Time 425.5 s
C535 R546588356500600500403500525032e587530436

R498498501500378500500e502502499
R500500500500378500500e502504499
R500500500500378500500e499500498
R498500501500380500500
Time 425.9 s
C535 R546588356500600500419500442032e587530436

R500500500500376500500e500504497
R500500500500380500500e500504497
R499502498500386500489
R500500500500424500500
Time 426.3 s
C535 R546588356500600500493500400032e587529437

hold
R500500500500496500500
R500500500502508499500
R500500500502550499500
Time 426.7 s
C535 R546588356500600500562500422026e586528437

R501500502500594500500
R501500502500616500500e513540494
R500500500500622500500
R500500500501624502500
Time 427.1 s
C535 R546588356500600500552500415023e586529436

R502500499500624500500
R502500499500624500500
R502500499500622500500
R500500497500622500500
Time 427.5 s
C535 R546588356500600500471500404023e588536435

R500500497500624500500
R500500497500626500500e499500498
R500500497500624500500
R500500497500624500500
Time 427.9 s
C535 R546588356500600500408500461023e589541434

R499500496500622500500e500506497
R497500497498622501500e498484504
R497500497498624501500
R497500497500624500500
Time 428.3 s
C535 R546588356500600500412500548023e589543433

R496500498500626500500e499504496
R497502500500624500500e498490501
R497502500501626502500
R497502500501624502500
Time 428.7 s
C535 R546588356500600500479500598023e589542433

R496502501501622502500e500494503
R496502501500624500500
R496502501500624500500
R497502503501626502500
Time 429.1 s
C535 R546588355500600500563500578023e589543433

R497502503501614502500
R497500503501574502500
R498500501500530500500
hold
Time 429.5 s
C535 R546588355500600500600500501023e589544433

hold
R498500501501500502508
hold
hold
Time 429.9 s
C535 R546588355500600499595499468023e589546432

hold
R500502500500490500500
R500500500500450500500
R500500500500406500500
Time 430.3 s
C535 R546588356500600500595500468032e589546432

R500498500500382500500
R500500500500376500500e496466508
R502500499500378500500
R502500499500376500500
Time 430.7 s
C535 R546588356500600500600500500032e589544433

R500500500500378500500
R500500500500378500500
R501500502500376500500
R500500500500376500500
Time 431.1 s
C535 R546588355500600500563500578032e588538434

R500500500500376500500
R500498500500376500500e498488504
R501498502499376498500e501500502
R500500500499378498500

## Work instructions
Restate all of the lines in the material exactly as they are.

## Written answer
Time 425.5 s
C535 R546588356500600500403500525032e587530436

R498498501500378500500e502502499
R500500500500378500500e502504499
R500500500500378500500e499500498
R498500501500380500500
Time 425.9 s
C535 R546588356500600500419500442032e587530436

R500500500500376500500e500504497
R500500500500380500500e500504497
R499502498500386500489
R500500500500424500500
Time 426.3 s
C535 R546588356500600500493500400032e587529437

hold
R500500500500496500500
R500500500502508499500
R500500500502550499500
Time 426.7 s
C535 R546588356500600500562500422026e586528437

R501500502500594500500
R501500502500616500500e513540494
R500500500500622500500
R500500500501624502500
Time 427.1 s
C535 R546588356500600500552500415023e586529436

R502500499500624500500
R502500499500624500500
R502500499500622500500
R500500497500622500500
Time 427.5 s
C535 R546588356500600500471500404023e588536435

R500500497500624500500
R500500497500626500500e499500498
R500500497500624500500
R500500497500624500500
Time 427.9 s
C535 R546588356500600500408500461023e589541434

R499500496500622500500e500506497
R497500497498622501500e498484504
R497500497498624501500
R497500497500624500500
Time 428.3 s
C535 R546588356500600500412500548023e589543433

R496500498500626500500e499504496
R497502500500624500500e498490501
R497502500501626502500
R497502500501624502500
Time 428.7 s
C535 R546588356500600500479500598023e589542433

R496502501501622502500e500494503
R496502501500624500500
R496502501500624500500
R497502503501626502500
Time 429.1 s
C535 R546588355500600500563500578023e589543433

R497502503501614502500
R497500503501574502500
R498500501500530500500
hold
Time 429.5 s
C535 R546588355500600500600500501023e589544433

hold
R498500501501500502508
hold
hold
Time 429.9 s
C535 R546588355500600499595499468023e589546432

hold
R500502500500490500500
R500500500500450500500
R500500500500406500500
Time 430.3 s
C535 R546588356500600500595500468032e589546432

R500498500500382500500
R500500500500376500500e496466508
R502500499500378500500
R502500499500376500500
Time 430.7 s
C535 R546588356500600500600500500032e589544433

R500500500500378500500
R500500500500378500500
R501500502500376500500
R500500500500376500500
Time 431.1 s
C535 R546588355500600500563500578032e588538434

R500500500500376500500
R500498500500376500500e498488504
R501498502499376498500e501500502
R500500500499378498500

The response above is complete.